News

Bisnis

Super Skor

Sport

Seleb

Lifestyle

Travel

Lifestyle

Tribunners

Video

Tribunners

Kilas Kementerian

Images

Pasien DBD di RS Agoes Djam Membludak

Editor: Budi Prasetyo
AA

Text Sizes

Medium

Large

Larger

Ilustrasi pasien pebderita DBD

TRIBUNNEWS.COM KETAPANG, -Pasien demam berdarah dengue (DBD)di Rumah sakit RSUD Agoes Djam Ketapang membludak. Sejumlah bangsal-bangsal anak yang tersedia di rumah sakit milik daerah tersebut sudah terisi penuh, bahkan ada satu kamar yang berisi hingga lima orang pasien.

Dari daftar di ruangan pasien Unit Pelayanan Farmasi ( UPF ) anak, RSUD Agoesdjam Ketapang, sebanyak 30 pasien DBD mendapat perawatan, 20 pasien dari Ketapang dan 10 berasal dari Kayong Utara.

"Memang banyak pasien anak-anak kena DBD, bahkan ada dari Kabupaten Kayong Utara (KKU) juga,’’ Kata salah satu perawat jaga singkat.

Sadikin (34), orang tua pasien DBD mengatakan, anaknya Shadiq, yang baru
berusia enam bulan sudah empat hari di opname di RSUD Agoesdjam Ketapang karena terserang DBD.

‘’Alhamdullilah kesehatan anak saya sekarang sudah mulai membaik. Hari sabtu
(10/11) (Kemarin Red) kata dokter anak saya sudah boleh pulang,’’ Kata Sadikin Sabtu (10/11) di di temuai di rumah sakit.

Sadikin mengatakan, pelayanan di RSUD Ketapang ini boleh dikatakan bagus, namun masalah air masih menjadi keluhan karena kran dalam kamar mandi di ruangan pasien sering macet.

“Pasien DBD anak-anak banyak masuk ke rumah sakit ini, bahkan kemarin pasien DBD sempat tidak kebagian kamar dan terpaksa berada dilorong luar kamar, sekarang ini sudah banyak yang pulang,’’ Ungkapnya.

Warga Desa Padu Banjar Kecamatan Simpang Hilir Kabupaten Kayong Utara ini mengungkapkan, ia jauh-jauh dari KKU membawa anaknya ke rumah sakit Ketapang ini agar cepat dapat penangganan medis karena di KKU belum ada rumah sakit. Sementara di KecamatanSimpang Hilir DBD mulai banyak menyerang anak-anak bahkan ada yang sampai meninggal dunia.
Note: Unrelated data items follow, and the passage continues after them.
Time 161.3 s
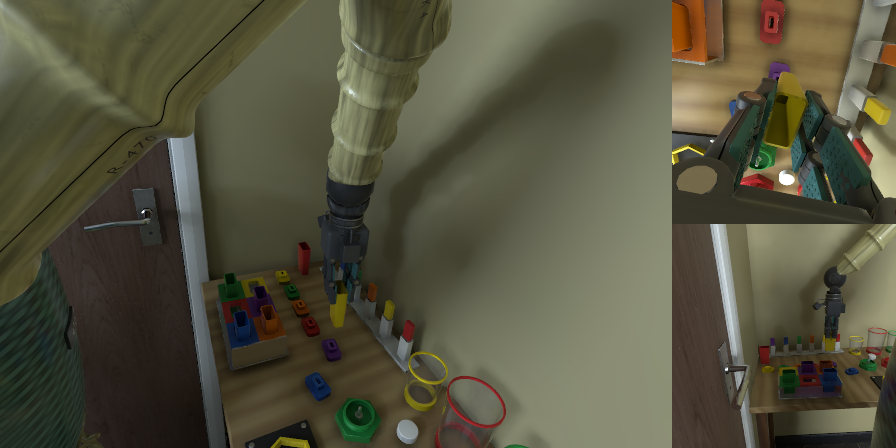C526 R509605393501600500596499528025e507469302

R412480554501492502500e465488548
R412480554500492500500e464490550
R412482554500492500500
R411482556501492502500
‘’ Di daerah saya kemarin saja, ada anak yang meninggal karena DBD. Karena tidak ada tindakan penanganan yang cepat, dan antisipsai dari pemda setempat untuk merespon penyakit DBD ini sangat lamban untuk melakukan pencegahan dini. Kita jadi kesal juga kalau seperti itu,’’ Katanya.

Hal yang sama juga diungkapkan Endang (35) ibu dari pasien bernama Riko (3,8 ) anaknya juga terserang DBD dan harus menjalani rawat inap di rumah sakit. Ia rela berdesakan dalam kamar pasien karena dalam satu kamar ada 5 pasien yang harus dirawat.

“Saya mengunakan Surat Keterangan Tanda Miskin (SKTM) agar biaya berobat anak saya bisa murah.Tapi masih juga agak mahal,’’ Kata Endang.

Direktur RSUD Agoesdjam Ketapang, Djoko Hartono saat dikonfirmasi tidak berada diruangnya.

‘’Bapak lagi tidak ada, dak tau kemana,’’ Kata salah satu stap.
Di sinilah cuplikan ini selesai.